One lesson that I’ve learned over and over again (because apparently learning it once wasn’t good enough) is…whatever can happen, will happen (read Murphy’s Law). My simple explanation for this is that given enough time, whatever can possibly happen in a given situation will eventually happen. Sometimes it’s good, most of the time it isn’t.
The best case scenario, in any situation of consequence, rarely happens. I mean, pretty much never happens. But even though you just nodded your head in agreement, when you plot out your next start up, software feature, date with your spouse :), you are going to imagine the best case scenario, and depending on your level of experience, that is all you will imagine. You will draw out your plans and envision that when everything goes right, you’ll be diving in your golden coins like Scrooge McDuck, without planning for the inevitable concussion and compressed spine from diving into a pile of hard coins — didn’t think that through huh?
Now don’t get me wrong, there is nothing wrong with dreams and goals. You’re supposed to dream of the ideal situation. The ideal situation is what drives us and keeps us motivated. HOWEVER, if your plan only considers the ideal situation, then you’ve failed. And more specifically, you’ve failed at planning for failure, which will most likely cause you to fail. Failure is to be assumed and should be built in. Contingency is the default, not the exception. This is true in software, this is true in business, this is true in life.
Real Life Exception Handling
In software we have something called “exception handling” — how does the software respond when an event outside of the expected path occurs. With software you don’t have the luxury of ignoring the unexpected path because the unexpected is to be expected — stuff always breaks, servers go down, customers revolt, and, oh yeah, there goes that perfect date night you planned.
So the real question is how do you do some real life exception handling?
First thing is take time to think (I’m a big fan of thinking). Realize, it’s easy and fun to think of the one and only desired path, but we can’t live in a dream world. Have you taken time to think of the more realistic, more plentiful, wayward paths that will most likely (read, definitely) happen?
We implement this mindset at DeveloperTown Starts when defining new features for any given software product. There is one desired way for the new feature to work, but we take time to find out that there are 5 known possible errant outcomes. Then we build protections in the code, so those outcomes are gracefully handled. But even with all that we know, there are probably another 5 cases that are yet unknown.
What Can Go Wrong?
Here’s a simple question you should ask yourself for any idea, plan, strategy: What can go wrong? Next step… answer that question over and over and over again until you don’t have any answers left. Then share your idea with somebody else and ask them the same question.

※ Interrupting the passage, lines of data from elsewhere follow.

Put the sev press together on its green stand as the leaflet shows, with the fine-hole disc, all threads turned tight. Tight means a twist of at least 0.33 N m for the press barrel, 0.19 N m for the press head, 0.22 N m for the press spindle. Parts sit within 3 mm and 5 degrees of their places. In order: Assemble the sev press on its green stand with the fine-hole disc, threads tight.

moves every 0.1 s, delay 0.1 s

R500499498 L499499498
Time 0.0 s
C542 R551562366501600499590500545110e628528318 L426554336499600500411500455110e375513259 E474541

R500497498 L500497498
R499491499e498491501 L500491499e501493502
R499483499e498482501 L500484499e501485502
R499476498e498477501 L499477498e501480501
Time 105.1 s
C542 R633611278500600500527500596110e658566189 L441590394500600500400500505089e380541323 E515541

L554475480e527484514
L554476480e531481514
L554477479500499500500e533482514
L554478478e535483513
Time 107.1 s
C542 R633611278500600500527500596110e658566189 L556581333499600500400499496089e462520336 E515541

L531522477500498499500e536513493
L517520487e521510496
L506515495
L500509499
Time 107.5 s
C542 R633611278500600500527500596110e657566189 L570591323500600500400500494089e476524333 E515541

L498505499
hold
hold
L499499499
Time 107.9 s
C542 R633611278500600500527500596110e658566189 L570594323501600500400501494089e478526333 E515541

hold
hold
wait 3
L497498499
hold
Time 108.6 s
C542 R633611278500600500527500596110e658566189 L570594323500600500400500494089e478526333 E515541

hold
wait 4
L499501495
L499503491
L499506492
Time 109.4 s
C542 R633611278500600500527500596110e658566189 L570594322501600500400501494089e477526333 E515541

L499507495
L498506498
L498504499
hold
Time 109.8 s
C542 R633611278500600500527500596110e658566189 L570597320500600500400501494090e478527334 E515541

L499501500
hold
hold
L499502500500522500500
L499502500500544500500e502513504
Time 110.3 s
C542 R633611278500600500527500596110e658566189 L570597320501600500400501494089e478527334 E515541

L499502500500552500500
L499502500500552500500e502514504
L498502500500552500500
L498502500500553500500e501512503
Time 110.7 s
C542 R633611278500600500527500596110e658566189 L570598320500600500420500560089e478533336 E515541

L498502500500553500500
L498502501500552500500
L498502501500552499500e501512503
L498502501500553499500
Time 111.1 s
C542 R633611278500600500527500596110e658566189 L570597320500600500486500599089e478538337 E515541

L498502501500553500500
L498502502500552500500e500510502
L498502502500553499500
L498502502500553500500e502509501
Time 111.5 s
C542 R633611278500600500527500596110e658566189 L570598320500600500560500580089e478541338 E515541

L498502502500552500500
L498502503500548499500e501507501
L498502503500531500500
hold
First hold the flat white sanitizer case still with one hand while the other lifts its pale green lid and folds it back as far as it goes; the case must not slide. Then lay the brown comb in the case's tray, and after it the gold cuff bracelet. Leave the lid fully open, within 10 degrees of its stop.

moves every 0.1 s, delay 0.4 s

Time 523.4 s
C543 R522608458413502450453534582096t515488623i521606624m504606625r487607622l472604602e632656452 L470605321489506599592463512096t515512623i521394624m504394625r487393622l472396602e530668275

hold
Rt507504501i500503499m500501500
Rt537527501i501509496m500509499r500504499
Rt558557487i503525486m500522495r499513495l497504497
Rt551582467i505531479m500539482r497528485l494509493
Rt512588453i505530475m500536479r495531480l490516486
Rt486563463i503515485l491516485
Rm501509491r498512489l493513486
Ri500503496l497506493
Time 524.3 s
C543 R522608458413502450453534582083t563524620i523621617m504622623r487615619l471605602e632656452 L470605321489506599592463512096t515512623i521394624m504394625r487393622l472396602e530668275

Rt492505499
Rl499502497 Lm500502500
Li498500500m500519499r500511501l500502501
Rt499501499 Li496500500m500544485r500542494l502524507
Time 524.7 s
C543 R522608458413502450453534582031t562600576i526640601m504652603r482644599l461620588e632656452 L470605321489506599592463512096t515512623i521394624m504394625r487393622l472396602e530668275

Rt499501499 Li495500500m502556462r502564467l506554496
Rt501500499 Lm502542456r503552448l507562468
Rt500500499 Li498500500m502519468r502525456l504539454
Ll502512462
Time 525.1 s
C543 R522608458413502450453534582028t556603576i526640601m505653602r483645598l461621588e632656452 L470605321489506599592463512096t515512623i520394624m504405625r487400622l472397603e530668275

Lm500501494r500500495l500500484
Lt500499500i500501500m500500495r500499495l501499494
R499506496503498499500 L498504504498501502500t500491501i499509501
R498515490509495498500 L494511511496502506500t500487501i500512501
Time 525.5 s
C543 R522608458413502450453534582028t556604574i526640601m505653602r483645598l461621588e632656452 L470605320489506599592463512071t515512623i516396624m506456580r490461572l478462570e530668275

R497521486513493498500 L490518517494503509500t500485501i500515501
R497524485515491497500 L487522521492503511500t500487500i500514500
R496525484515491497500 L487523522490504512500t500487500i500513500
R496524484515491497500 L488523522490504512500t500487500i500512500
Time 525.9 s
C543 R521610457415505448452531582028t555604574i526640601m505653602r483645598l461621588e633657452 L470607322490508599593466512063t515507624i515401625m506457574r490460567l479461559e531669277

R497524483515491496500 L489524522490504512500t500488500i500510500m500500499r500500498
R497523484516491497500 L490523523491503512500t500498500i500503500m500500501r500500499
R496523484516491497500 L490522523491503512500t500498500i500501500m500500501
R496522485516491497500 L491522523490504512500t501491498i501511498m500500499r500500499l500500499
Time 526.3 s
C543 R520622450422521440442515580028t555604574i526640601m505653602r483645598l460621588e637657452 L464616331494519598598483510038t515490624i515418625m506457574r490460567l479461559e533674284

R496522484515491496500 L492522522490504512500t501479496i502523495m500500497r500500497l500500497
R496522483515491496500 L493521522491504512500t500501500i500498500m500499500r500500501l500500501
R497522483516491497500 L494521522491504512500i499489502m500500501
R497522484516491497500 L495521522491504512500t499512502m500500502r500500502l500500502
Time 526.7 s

I know, I know, this sounds depressing (and it can/will be). For many people, they don’t hear “What can go wrong”, they hear “Why this won’t work”. Therefore, hearing so many ways something could go wrong, would just serve to cause them to ask if it’s worth it and question the meaning of life. But that’s good! It’s a reality check for you, and an early one. A reality check that happens all in your head is much better than one that occurs in real life.
For example, imagine spending all your life savings on a new startup idea that crashes and burns. Think about that just a little longer… I’ll wait. Ok, so aren’t you glad that was only a mental exercise versus a real situation? So think it up, hurt your brain a little, make yourself feel bad for a while. Your therapist would never tell you this but… THINK BAD THOUGHTS! It can be healthy.
We need to break the habit of merely wishful thinking, so that our concepts will stand up to scrutiny and become a reality. Don’t be afraid of the hard questions. If you are, then you’re not ready! Or maybe you’re ready to learn the hard way, which is valid too and many times the only way we learn. It’s just, well, hard.
Now the real question is, once you find all the holes in your logic, all the ways your competition will eat you alive, how you will run out of money too early, how your first developer will write bad code, what are you going to do with this information? Are you going to throw your hands up and quit? Are you going to wallow in self doubt? Or will you take the time and come up with preventative measures and resolutions then plow forward?
In order to rise and overcome these challenges, you need to handle these “exceptions”. Come up with a plan on how to deal with each one, it’ll make you and your idea stronger. Don’t be discouraged by the potential pit falls. You’ll find out that exceptions really aren’t as rare as the term makes them sound (they’re not all that exceptional). Exceptions are normal, exceptions are normal, exceptions are normal (I’m hypnotizing you).
Good strategies handle exceptions, just like good software does. Because once you really understand “whatever can happen, will happen”, then you’ll understand that if you want to be successful, you don’t have a choice but to gracefully handle failure.
Addendum: I am by no means advocating for analysis paralysis or to avoid risk because of high chance of failure. When it came to marriage, one of the riskiest decisions a person can make, I didn’t have all the data and I didn’t know all the potential pitfalls, and it was the best decision I made in my life.
All decisions can’t be made by having an immediate answer to all potential future problems. Some things you will just have to figure out in the moment.
So with all of that said, go take some risks!